1420164 (Migration)
[2015] AATA 3439
•24 September 2015
1420164 (Migration) [2015] AATA 3439 (24 September 2015)
DECISION RECORD
DIVISION:Migration & Refugee Division
APPLICANTS: Ms Fangyuan Wang
Mr Rongping Li
Miss Aojia LiCASE NUMBER: 1420164
DIBP REFERENCE(S): CLF2014/136439 CLF2014/136440 CLF2014/136441 CLF2014/83640 CLF2014/83643 CLF2014/83644
MEMBER:Bruce Henry
DATE:24 September 2015
PLACE OF DECISION: Brisbane
DECISION:The Tribunal affirms the decision not to grant the visa applicant a Business Skills (Residence) (Class DF) visa.
Statement made on 24 September 2015 at 3:36pm
STATEMENT OF DECISION AND REASONS
APPLICATION FOR REVIEW
This is an application for review of a decision made by a delegate of the Minister for Immigration on 27 November 2014 to refuse to grant the visa applicant a Business Skills (Residence) (Class DF) Subclass 890 visa under s.65 of the Migration Act 1958 (the Act).
The visa applicant applied for the visa on 12 June 2014. At the time the visa application was lodged, Class DF contained 4 subclasses: 890 (Business Owner); 891 (Investor); 892 (State/Territory Sponsored Business Owner) and 893 (State/Territory Sponsored Investor).
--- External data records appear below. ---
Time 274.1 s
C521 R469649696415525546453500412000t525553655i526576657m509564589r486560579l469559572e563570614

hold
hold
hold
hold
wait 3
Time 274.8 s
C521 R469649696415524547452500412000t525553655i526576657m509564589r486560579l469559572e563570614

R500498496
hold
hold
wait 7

In this case, claims have only been made in respect of Subclass 890.
The delegate refused to grant the visa on the basis that the first named applicant (the applicant) did not meet the requirements of cl.890.212 as the delegate was not satisfied that the applicant and/or her spouse had net assets of at least $100,000 in the main businesses which were identified as Aurora Property Developments Pty Ltd (Aurora) and Horizon Property Holding Pty Ltd (Horizon) and throughout the period of 12 months ending immediately before the application was made.
The applicants Ms Wang and Mr Li appeared before the Tribunal on 13 August 2015 to give evidence and present arguments. Ms Wang also appeared at a further hearing on 24 September 2015. The hearings were conducted with the assistance of an interpreter in the Mandarin and English languages.
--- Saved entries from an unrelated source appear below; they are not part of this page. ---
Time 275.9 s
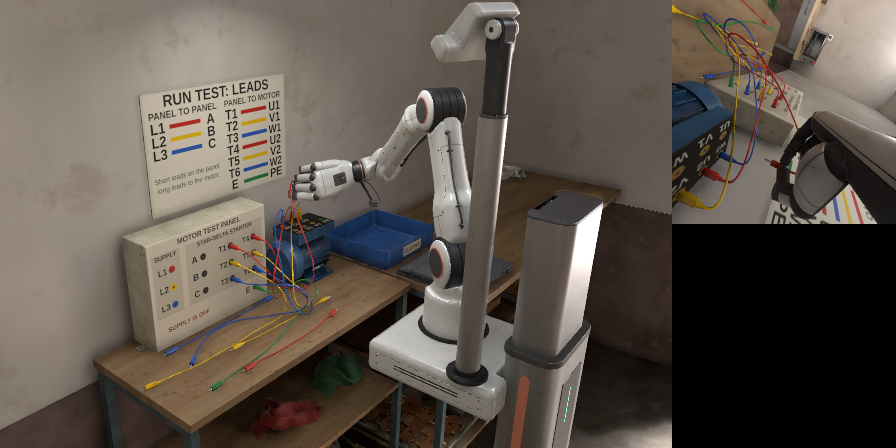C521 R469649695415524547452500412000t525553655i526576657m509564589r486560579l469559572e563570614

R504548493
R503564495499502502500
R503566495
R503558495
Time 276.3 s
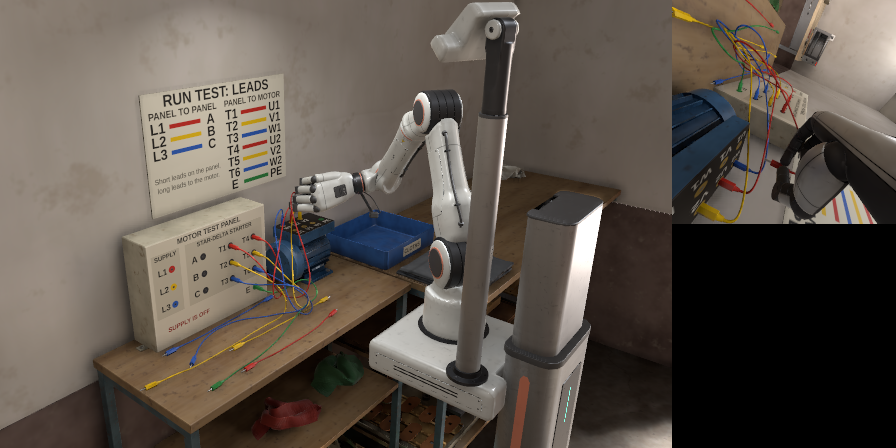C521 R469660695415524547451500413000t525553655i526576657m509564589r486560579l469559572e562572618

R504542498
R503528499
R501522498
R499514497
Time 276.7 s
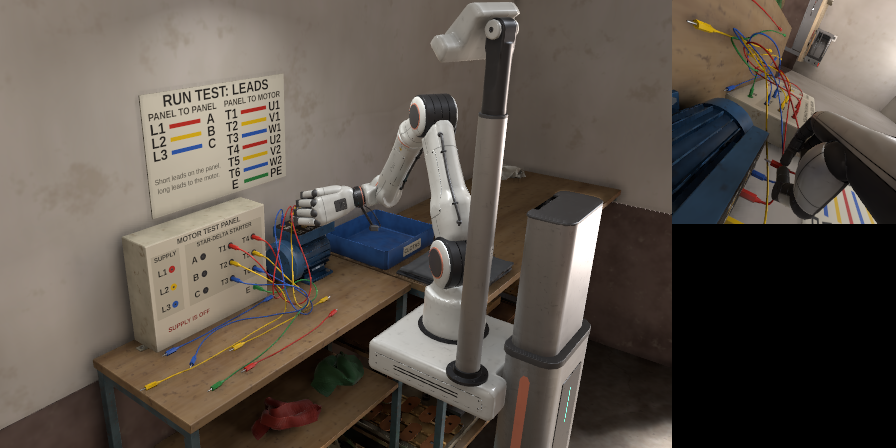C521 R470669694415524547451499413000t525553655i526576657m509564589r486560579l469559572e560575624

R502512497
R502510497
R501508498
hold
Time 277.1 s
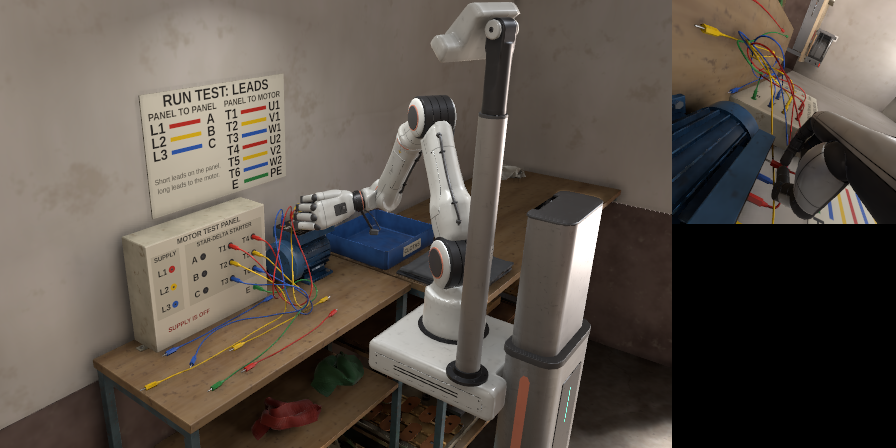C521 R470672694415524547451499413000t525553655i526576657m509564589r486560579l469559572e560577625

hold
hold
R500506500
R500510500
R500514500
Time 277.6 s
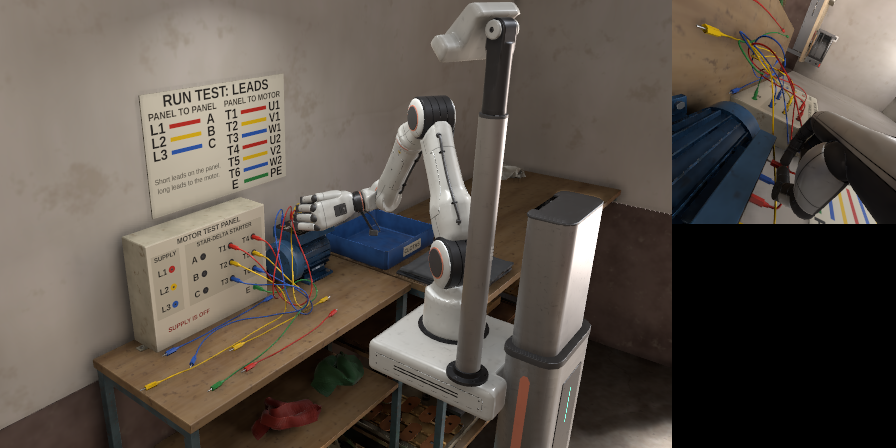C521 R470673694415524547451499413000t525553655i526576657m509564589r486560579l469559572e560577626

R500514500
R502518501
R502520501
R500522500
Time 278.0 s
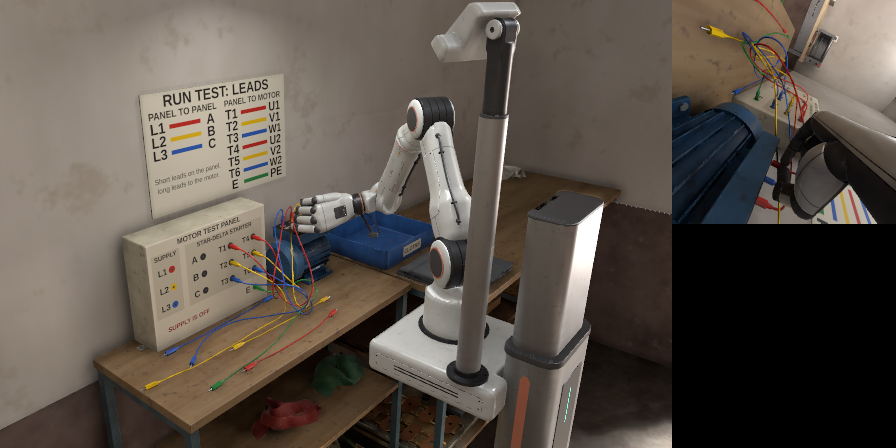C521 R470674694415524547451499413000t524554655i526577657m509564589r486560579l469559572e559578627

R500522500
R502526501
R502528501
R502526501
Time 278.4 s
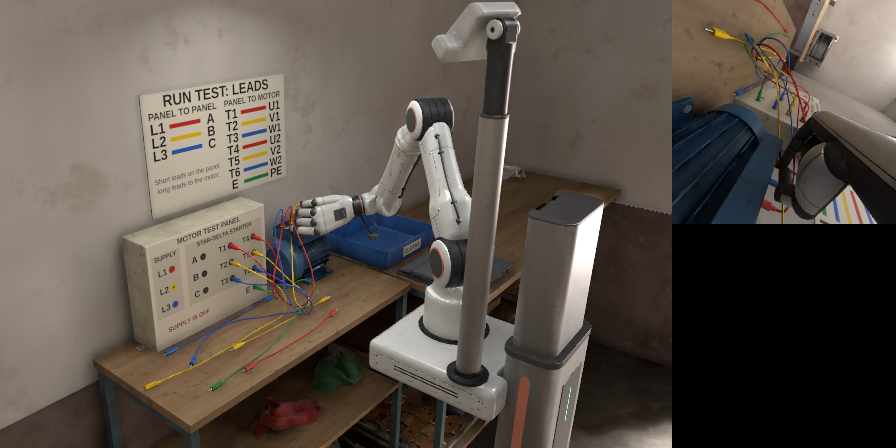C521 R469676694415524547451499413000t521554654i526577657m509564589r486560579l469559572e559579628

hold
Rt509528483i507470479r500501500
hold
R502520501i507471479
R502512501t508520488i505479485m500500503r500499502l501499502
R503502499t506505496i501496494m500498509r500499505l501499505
The applicants were represented in relation to the review by their migration agent, who attended both hearings.
For the following reasons, the Tribunal has concluded that the decision under review should be affirmed.
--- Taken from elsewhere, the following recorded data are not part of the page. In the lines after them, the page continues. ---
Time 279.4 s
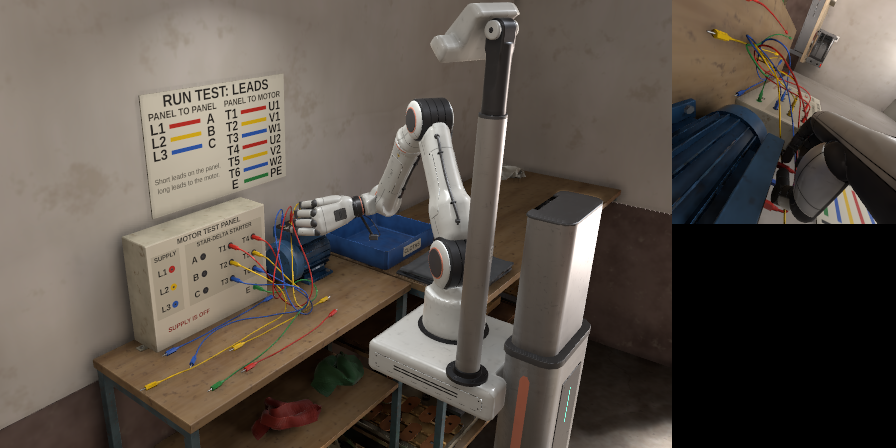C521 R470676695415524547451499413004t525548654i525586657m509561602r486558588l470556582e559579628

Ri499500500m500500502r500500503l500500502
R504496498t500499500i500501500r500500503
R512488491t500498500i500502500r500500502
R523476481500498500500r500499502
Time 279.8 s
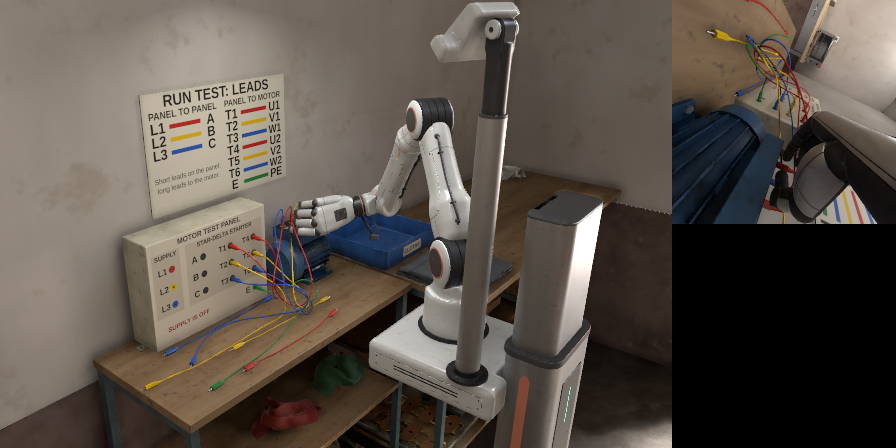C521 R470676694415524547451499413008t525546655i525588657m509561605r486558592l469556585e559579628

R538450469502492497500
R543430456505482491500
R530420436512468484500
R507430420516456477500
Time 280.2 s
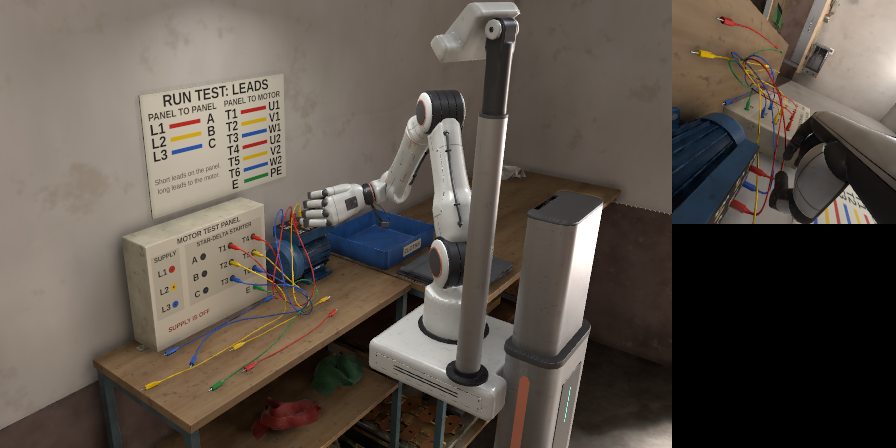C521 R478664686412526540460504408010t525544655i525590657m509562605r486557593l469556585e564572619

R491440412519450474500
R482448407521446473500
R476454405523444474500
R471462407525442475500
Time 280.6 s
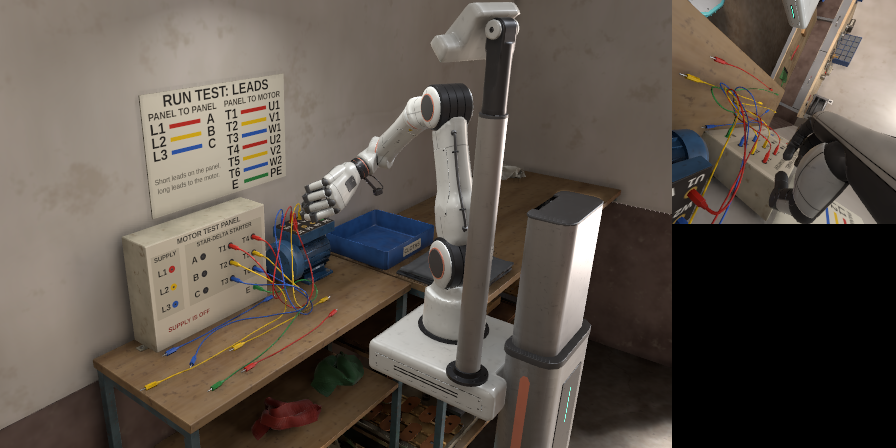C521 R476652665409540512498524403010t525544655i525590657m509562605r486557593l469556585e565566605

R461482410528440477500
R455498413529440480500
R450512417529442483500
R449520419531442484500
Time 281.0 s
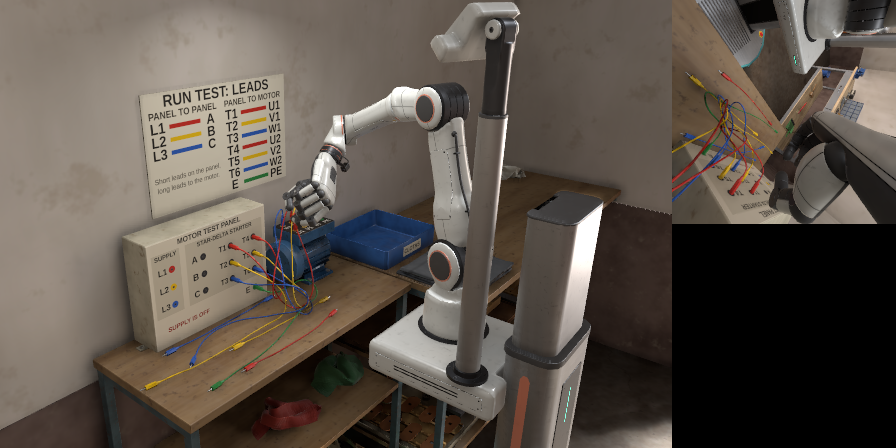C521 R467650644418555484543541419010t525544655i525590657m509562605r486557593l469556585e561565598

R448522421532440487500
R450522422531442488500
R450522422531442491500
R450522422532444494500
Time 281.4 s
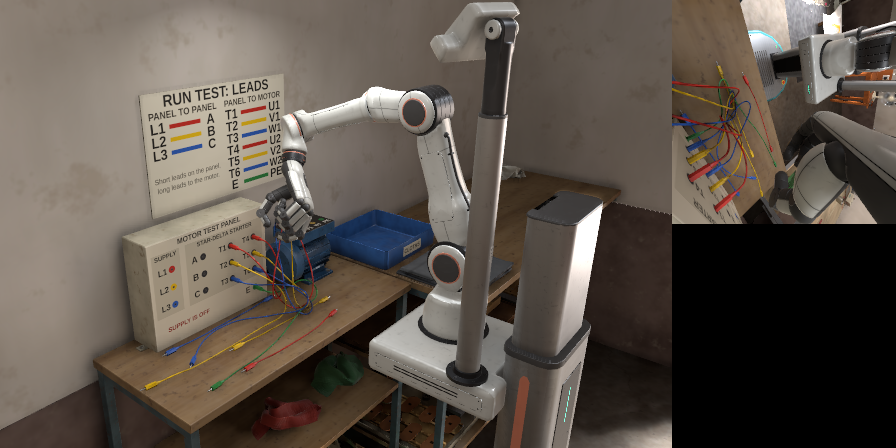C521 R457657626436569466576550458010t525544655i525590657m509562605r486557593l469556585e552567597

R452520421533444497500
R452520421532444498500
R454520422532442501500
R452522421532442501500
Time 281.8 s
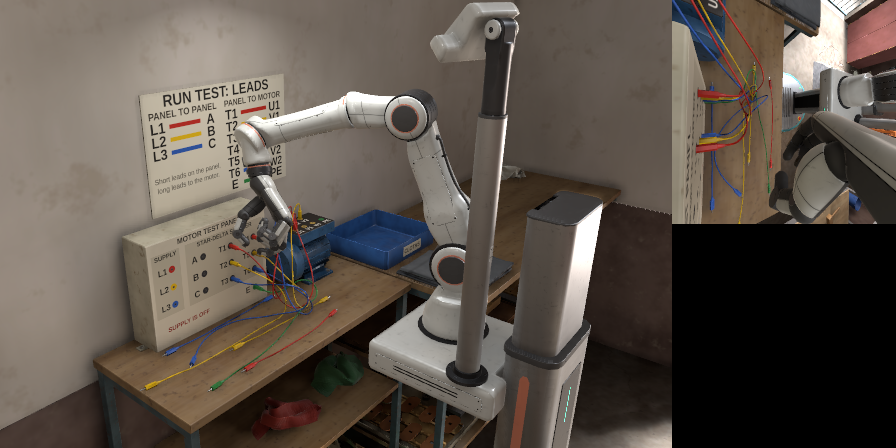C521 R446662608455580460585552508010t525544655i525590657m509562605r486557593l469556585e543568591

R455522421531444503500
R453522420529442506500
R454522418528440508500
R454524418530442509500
CONSIDERATION OF CLAIMS AND EVIDENCE
The issue in this case is whether the applicant had an ownership interest in one or more established main businesses in Australia throughout the period of 12 months immediately before the application was made (cl.890.211) and continues to have an interest of that kind at the time of the Tribunal’s decision (cl.890.221).
As noted above, the delegate refused this application on the basis that the applicant failed to satisfy cl.890.212, which provides:
The assets of the applicant, the applicant’s spouse or de facto partner, or the applicant and his or her spouse or de facto partner together, in the main business or main businesses in Australia:
(a) have a net value of at least AUD100 000; and
(b) had a net value of at least AUD100 000 throughout the period of 12 months ending immediately before the application is made; and
(c) have been lawfully acquired by the applicant, the applicant’s spouse or de facto partner, or the applicant and his or her spouse or de facto partner together.
‘Main business’ is relevantly defined in r.1.11 as follows:
(1) For the purposes of these Regulations and subject to subregulation (2), a business is a main business in relation to an applicant for a visa if:
(a) the applicant has, or has had, an ownership interest in the business; and
(b) the applicant maintains, or has maintained, direct and continuous involvement in management of the business from day to day and in making decisions affecting the overall direction and performance of the business; and
(c) the value of the applicant’s ownership interest, or the total value of the ownership interests of the applicant and the applicant’s spouse or de facto partner, in the business is or was: …
(ii) if:
(A) the business is not operated by a publicly listed company; and
(B) the annual turnover of the business is at least AUD400 000;
at least 30% of the total value of the business; …
(iii) if:
(A) the business is not operated by a publicly listed company; and
(B) the annual turnover of the business is less than AUD400 000;
at least 51% of the total value of the business; and
(d) the business is a qualifying business.
‘Qualifying business’ is defined in turn in r.1.03:
qualifying business means an enterprise that:
(a) is operated for the purpose of making profit through the provision of goods, services or goods and services (other than the provision of rental property) to the public; and
(b) is not operated primarily or substantially for the purpose of speculative or passive investment.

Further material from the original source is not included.